The imaging units 12101, 12102, 12103, 12104, and 12105 are provided at positions such as a front nose, side-view mirrors, a rear bumper, a back door, and an upper portion of a windshield in a vehicle interior of the vehicle 12100, for example. The imaging unit 12101 provided on the front nose and the imaging unit 12105 provided in the upper portion of the windshield in the vehicle interior mainly acquire images in front of the vehicle 12100. The imaging units 12102 and 12103 provided on the side mirrors mainly acquire images on the lateral sides of the vehicle 12100. The imaging unit 12104 provided on the rear bumper or the back door mainly acquires images behind the vehicle 12100. Front view images acquired by the imaging units 12101 and 12105 are mainly used for detection of preceding vehicles, pedestrians, obstacles, traffic signals, traffic signs, lanes, and the like.

Examples of imaging ranges of the imaging units 12101 to 12104 are illustrated in FIG. 24. An imaging range 12111 indicates the imaging range of the imaging unit 12101 provided at the front nose, imaging ranges 12112 and 12113 respectively indicate the imaging ranges of the imaging units 12102 and 12103 provided at the side mirrors, and an imaging range 12114 indicates the imaging range of the imaging unit 12104 provided at the rear bumper or the back door. For example, a bird's-eye view image of the vehicle 12100 as viewed from above can be obtained by superimposing image data captured by the imaging units 12101 to 12104.

At least one of the imaging units 12101 to 12104 may have the function of acquiring distance information. For example, at least one of the imaging units 12101 to 12104 may be a stereo camera including a plurality of imaging elements or may be an imaging element having pixels for phase difference detection.
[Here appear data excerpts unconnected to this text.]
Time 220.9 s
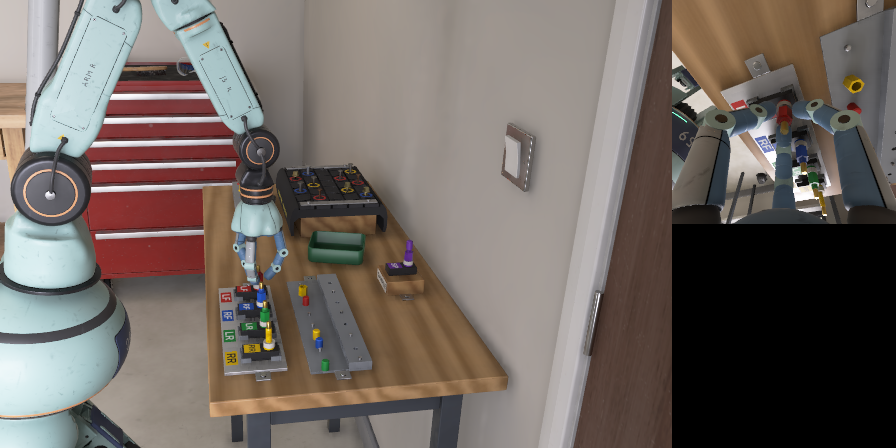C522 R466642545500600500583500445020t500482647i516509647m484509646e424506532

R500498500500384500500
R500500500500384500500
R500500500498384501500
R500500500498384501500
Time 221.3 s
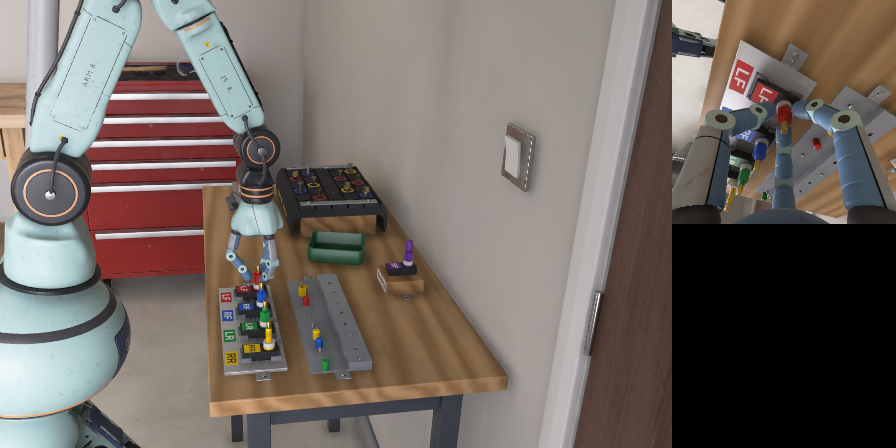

For example, the microcomputer 12051 can extract, particularly, a closest three-dimensional object on a path through which the vehicle 12100 is traveling, which is a three-dimensional object traveling at a predetermined speed (for example, 0 km/h or higher) in the substantially same direction as the vehicle 12100, as a preceding vehicle by acquiring a distance to each three-dimensional object in the imaging ranges 12111 to 12114 and temporal change in the distance (a relative speed with respect to the vehicle 12100) on the basis of distance information obtained from the imaging units 12101 to 12104. Furthermore, the microcomputer 12051 can set an inter-vehicle distance to be secured in advance in front of a preceding vehicle and can perform automated brake control (also including following stop control) or automated acceleration control (also including following start control). This can perform cooperative control for the purpose of, for example, autonomous driving in which the vehicle autonomously travels without the need for driver's operations.
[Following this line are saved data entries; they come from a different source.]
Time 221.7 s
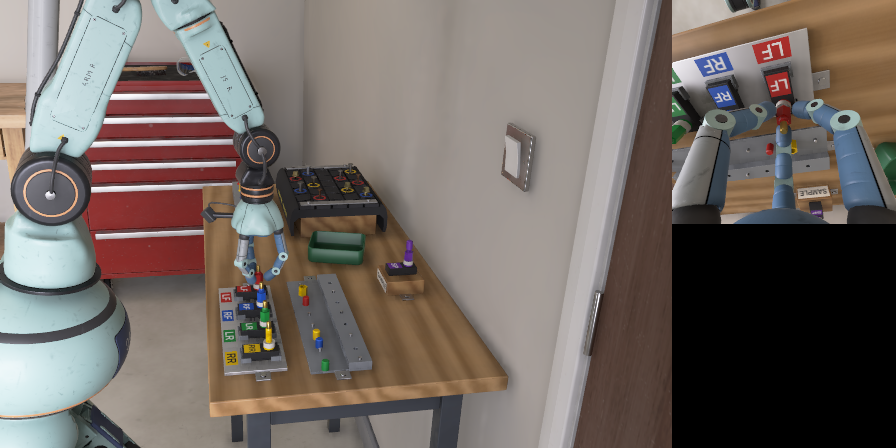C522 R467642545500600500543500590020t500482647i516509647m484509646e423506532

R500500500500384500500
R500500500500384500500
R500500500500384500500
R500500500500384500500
For example, the microcomputer 12051 can classify and extract three-dimensional data regarding three-dimensional objects into other three-dimensional objects such as a two-wheeled vehicle, an ordinary vehicle, a large-size vehicle, a pedestrian, and an electric pole on the basis of distance information obtained from the imaging units 12101 to 12104 and can use the other three-dimensional objects to perform automated avoidance of obstacles. For example, the microcomputer 12051 identifies obstacles in the vicinity of the vehicle 12100 as obstacles that can be visually recognized by the driver of the vehicle 12100 and obstacles that are difficult to visually recognize. In addition, the microcomputer 12051 determines a collision risk indicating a degree of risk of collision with each obstacle. When the collision risk is equal to or greater than a set value and there is a possibility of collision, the microcomputer 12051 outputs a warning to the driver via the audio speaker 12061 or the display unit 12062 and performs forced deceleration or avoidance steering via the drive system control unit 12010, enabling driving assistance for collision avoidance.
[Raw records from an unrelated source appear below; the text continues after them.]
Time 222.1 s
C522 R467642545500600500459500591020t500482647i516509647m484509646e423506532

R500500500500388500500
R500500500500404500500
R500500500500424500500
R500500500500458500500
At least one of the imaging units 12101 to 12104 may be an infrared camera that detects infrared light. For example, the microcomputer 12051 can recognize a pedestrian by determining whether or not a pedestrian is present in captured images of the imaging units 12101 to 12104. A pedestrian is recognized through, for example, a procedure of extracting feature points in the captured images of the imaging units 12101 to 12104 serving as infrared cameras, and a procedure of performing pattern matching processing on a series of feature points indicating a contour of an object to determine whether or not the object is a pedestrian. When the microcomputer 12051 determines that pedestrians are in the images captured by the imaging units 12101 to 12104 and recognizes the pedestrians, the sound image output unit 12052 controls the display unit 12062 such that rectangular contour lines for emphasis are superimposed and displayed on the recognized pedestrians. In addition, the sound image output unit 12052 may control the display unit 12062 so that an icon or the like indicating a pedestrian is displayed at a desired position.

The example of the vehicle control system to which the technique according to the present disclosure is applicable has been described above. The technique according to the present disclosure is applicable to the imaging unit 12031 or the like among the configurations described above. The application of the technique according to the present disclosure to the imaging unit 12031 or the like can shrink the layout of circuit elements without increasing random noise, thereby contributing to the chip size reduction of the imaging unit 12031 or the like.

<Configurations Adoptable by Present Disclosure>

The present disclosure can also be configured as follows:

<<A. First Imaging Device>>

[A-1] An imaging device including: a pixel array part in which pixels are disposed, the pixel including a photoelectric conversion element; and

an analog-digital converter that converts an analog signal outputted from each of the pixels of the pixel array part into a digital signal,

wherein

the analog-digital converter includes a comparator that compares, with a reference signal, the analog signal outputted from each of the pixels of the pixel array part, and

a transistor constituting the comparator has a three-dimensional structure including a channel parallel to or perpendicular to a direction of a current flow.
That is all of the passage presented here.